TRIBUNE Chargé de la Mission Design par les ministres du Redressement productif et de la Culture, ancien directeur de l'École nationale supérieure de création industrielle, conseiller technique au CEA, Alain Cadix expose pour L'Usine Nouvelle sa vision de l'industrie. Cette semaine, il évoque l'importance du design pour les entreprises industrielles et des services, en tant que vecteur essentiel de pénétration sur les marchés mondiaux.
En juin 2013, les ministres du Redressement productif Arnaud Montebourg et de la Culture Aurélie Filippetti ont lancé la Mission Design avec pour but de concevoir et d’appliquer une politique de design au niveau national. Un mémoire leur a été rendu en octobre dernier et des actions sont conduites ou se préparent.

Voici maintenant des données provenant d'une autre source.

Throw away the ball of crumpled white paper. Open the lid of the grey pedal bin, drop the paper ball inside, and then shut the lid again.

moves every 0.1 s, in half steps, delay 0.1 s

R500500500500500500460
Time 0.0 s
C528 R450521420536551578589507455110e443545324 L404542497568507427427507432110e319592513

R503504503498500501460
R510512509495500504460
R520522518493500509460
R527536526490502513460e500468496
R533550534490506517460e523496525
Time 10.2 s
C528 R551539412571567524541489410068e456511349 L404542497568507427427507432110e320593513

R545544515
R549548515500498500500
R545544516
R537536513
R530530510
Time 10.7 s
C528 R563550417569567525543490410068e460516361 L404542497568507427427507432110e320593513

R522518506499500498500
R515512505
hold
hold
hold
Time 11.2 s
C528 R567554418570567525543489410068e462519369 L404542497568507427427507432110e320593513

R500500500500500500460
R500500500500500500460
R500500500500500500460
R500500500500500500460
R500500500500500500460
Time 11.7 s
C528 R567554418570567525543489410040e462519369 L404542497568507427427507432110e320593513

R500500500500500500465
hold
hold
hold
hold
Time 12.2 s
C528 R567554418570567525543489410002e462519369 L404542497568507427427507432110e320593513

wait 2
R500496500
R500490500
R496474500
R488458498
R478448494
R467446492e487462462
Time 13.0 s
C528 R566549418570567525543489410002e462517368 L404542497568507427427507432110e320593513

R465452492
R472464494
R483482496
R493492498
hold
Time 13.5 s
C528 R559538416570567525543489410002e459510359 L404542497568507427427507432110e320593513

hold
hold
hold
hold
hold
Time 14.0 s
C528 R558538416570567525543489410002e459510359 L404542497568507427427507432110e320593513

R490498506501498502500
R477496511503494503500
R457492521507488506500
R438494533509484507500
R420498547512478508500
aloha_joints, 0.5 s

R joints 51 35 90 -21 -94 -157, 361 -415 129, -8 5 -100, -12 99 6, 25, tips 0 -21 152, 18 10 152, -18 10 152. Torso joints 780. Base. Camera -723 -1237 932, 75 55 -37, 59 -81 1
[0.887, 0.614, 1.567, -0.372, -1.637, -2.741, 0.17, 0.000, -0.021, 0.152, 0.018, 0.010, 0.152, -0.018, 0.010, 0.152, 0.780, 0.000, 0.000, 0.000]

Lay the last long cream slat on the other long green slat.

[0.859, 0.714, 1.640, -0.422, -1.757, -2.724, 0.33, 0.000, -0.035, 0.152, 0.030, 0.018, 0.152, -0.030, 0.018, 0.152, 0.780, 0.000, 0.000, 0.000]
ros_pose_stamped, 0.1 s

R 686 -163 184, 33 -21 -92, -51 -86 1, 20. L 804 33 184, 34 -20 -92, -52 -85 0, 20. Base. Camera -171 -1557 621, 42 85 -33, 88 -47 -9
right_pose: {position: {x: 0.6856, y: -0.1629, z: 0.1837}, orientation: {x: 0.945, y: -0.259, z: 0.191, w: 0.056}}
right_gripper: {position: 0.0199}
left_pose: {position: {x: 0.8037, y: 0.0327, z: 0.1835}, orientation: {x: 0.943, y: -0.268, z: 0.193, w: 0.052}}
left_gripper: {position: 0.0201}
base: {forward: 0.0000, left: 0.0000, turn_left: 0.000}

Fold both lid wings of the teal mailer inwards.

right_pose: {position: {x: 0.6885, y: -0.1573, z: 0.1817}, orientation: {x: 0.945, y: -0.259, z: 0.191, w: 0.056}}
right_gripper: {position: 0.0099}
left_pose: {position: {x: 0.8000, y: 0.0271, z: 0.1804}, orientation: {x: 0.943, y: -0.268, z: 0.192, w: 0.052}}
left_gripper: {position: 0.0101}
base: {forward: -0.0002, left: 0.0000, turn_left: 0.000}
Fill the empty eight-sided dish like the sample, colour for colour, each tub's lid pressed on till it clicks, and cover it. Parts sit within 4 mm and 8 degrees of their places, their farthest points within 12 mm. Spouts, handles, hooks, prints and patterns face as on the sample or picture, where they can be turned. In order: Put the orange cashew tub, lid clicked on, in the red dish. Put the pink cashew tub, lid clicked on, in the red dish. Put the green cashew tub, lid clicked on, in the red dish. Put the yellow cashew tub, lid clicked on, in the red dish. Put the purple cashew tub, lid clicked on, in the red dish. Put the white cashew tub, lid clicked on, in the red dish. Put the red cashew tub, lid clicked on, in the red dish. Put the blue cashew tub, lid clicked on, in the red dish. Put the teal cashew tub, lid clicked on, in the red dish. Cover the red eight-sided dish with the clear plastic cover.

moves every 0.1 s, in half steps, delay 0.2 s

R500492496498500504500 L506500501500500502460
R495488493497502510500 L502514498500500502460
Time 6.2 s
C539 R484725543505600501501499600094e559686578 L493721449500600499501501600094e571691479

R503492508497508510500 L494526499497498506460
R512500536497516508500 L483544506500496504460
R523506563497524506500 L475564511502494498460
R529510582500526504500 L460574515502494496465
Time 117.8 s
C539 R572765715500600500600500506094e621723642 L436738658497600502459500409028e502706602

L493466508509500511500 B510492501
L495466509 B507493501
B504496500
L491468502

Alors qu’en cette période de crise sociale et économique, écologique aussi, à la profondeur de celles qui enfantent parfois des révoltes, sourd un grondement venant du peuple, voici que deux ministres font entendre la petite musique du design comme le chant léger d’un fifre sur fond d’un roulement de tambours en sourdine. À ceux-là qui l’entendent ainsi et s’étonnent de la dissonance perçue, il est important de dire que le design est un sujet très sérieux ; stratégique même.
LE DESIGN, FERMENT D’UNE APPROCHE NOUVELLE DE LA PENSÉE STRATÉGIQUE D’UNE ENTREPRISE
Le design c’est l’art de donner forme aux objets à dessein. Le dessein peut être économique, écologique, social, éducatif,… Il est centré sur l’usager, l’utilisateur de l’objet, à qui ce dernier doit apporter une expérience nouvelle, adéquate, positive. Au sens contemporain, l’objet est un système, un produit, une machine, un service, un espace, une graphie. Le design modèle l’offre d’une entreprise, d’un territoire, d’une institution publique. La forme, quant à elle, est la concrétisation d’un concept. Elle se veut pratique, esthétique, attrayante. Elle doit avoir une signification.
Le design c’est aussi le ferment d’une approche nouvelle de la pensée stratégique d’une entreprise ou d’une institution. Il contribue à lui donner un sens qui concilie des exigences humaines et sociales et des contraintes économiques, technologiques, etc. Le design, par son socialisme inné (à sa source sont les pensées de William Morris) et son capitalisme acquis (en particulier au cours de sa vie commune avec le marketing dans des entreprises), est en mesure, non sans difficulté à franchir ou contradiction à dépasser, de concilier écologie et rentabilité (avec l’ingénierie), technologie et plaisir, efficience et style, parfois humanisme et glamour.
Mais revenons à la forme qui est, au fond, le cœur du métier du designer : l’art de donner forme. Pour certains, pour le plus grand nombre, la forme est l’expression esthétique et fonctionnelle de l’objet, sa superficie, "son bord, sa limite", comme la définissait le mathématicien René Thom. C’est bien cela, mais ce n’est pas que cela. Ainsi que le disait Piet Mondrian à propos d’architecture, dans le design d’un objet "l’extérieur s’exprime selon la construction interne". L’externe est indissociable de l’interne. L’externe ne peut pas être imaginé après que l’interne ait été conçu. Le designer est donc un acteur de la construction interne de l’objet.
"LE DESIGN EST L’ÂME D’UN PRODUIT"
C’est, en substance, ce que déclarait Steve Jobs : "le design est l’âme d’un produit qui s’exprime du cœur jusqu’à l’enveloppe extérieure, couche par couche". En être convaincu conduit à modifier l’organisation de la conception des objets. Une modification a minima consiste à intégrer le designer dans l’équipe de conception dès l’amorce du projet ; une modification radicale va jusqu’à lui donner la maîtrise d’œuvre de l’objet (tel l’architecte pour un bâtiment) et à lui confier la responsabilité d’animer l’équipe de conception ; la fin justifiant le moyen.
Nous sommes alors très loin de la vision du design la plus répandue dans notre pays où l’usage généralisé du mot en adjectif (une table design) est le signe le plus marquant d’une profonde inculture, la source principale du malentendu évoqué plus haut.
C’est une des raisons de notre manque de compétitivité hors coûts. Trop d’entreprises, industrielles ou de services, ne font pas (encore) du design un vecteur essentiel de leur pénétration sur les marchés mondiaux.
Alain Cadix, chargé de la Mission Design auprès des ministères du Redressement productif et de la Culture.